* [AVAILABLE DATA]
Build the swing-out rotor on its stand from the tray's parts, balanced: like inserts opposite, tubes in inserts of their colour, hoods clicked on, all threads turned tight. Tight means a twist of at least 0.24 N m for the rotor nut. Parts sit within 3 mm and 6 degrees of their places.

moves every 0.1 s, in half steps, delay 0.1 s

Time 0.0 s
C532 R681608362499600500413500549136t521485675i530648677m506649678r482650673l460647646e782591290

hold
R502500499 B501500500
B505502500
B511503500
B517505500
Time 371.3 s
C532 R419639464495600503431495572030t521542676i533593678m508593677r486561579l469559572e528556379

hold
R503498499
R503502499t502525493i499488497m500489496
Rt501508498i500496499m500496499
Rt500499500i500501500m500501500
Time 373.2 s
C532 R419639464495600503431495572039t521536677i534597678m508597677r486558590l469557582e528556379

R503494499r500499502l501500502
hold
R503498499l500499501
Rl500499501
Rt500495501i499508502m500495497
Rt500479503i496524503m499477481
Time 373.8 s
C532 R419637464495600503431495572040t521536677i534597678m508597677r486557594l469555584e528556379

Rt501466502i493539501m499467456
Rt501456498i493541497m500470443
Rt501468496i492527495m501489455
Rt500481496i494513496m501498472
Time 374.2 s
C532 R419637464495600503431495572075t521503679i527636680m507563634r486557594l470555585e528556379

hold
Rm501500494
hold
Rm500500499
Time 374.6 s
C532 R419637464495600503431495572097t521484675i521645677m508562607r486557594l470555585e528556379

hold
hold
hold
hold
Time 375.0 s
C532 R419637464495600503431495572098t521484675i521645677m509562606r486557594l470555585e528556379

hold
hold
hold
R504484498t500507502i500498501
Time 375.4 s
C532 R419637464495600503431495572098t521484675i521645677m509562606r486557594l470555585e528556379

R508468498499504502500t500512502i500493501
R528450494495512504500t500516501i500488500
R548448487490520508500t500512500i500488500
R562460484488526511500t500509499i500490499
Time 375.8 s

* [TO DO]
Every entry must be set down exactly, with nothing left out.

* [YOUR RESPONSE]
Build the swing-out rotor on its stand from the tray's parts, balanced: like inserts opposite, tubes in inserts of their colour, hoods clicked on, all threads turned tight. Tight means a twist of at least 0.24 N m for the rotor nut. Parts sit within 3 mm and 6 degrees of their places.

moves every 0.1 s, in half steps, delay 0.1 s

Time 0.0 s
C532 R681608362499600500413500549136t521485675i530648677m506649678r482650673l460647646e782591290

hold
R502500499 B501500500
B505502500
B511503500
B517505500
Time 371.3 s
C532 R419639464495600503431495572030t521542676i533593678m508593677r486561579l469559572e528556379

hold
R503498499
R503502499t502525493i499488497m500489496
Rt501508498i500496499m500496499
Rt500499500i500501500m500501500
Time 373.2 s
C532 R419639464495600503431495572039t521536677i534597678m508597677r486558590l469557582e528556379

R503494499r500499502l501500502
hold
R503498499l500499501
Rl500499501
Rt500495501i499508502m500495497
Rt500479503i496524503m499477481
Time 373.8 s
C532 R419637464495600503431495572040t521536677i534597678m508597677r486557594l469555584e528556379

Rt501466502i493539501m499467456
Rt501456498i493541497m500470443
Rt501468496i492527495m501489455
Rt500481496i494513496m501498472
Time 374.2 s
C532 R419637464495600503431495572075t521503679i527636680m507563634r486557594l470555585e528556379

hold
Rm501500494
hold
Rm500500499
Time 374.6 s
C532 R419637464495600503431495572097t521484675i521645677m508562607r486557594l470555585e528556379

hold
hold
hold
hold
Time 375.0 s
C532 R419637464495600503431495572098t521484675i521645677m509562606r486557594l470555585e528556379

hold
hold
hold
R504484498t500507502i500498501
Time 375.4 s
C532 R419637464495600503431495572098t521484675i521645677m509562606r486557594l470555585e528556379

R508468498499504502500t500512502i500493501
R528450494495512504500t500516501i500488500
R548448487490520508500t500512500i500488500
R562460484488526511500t500509499i500490499
Time 375.8 s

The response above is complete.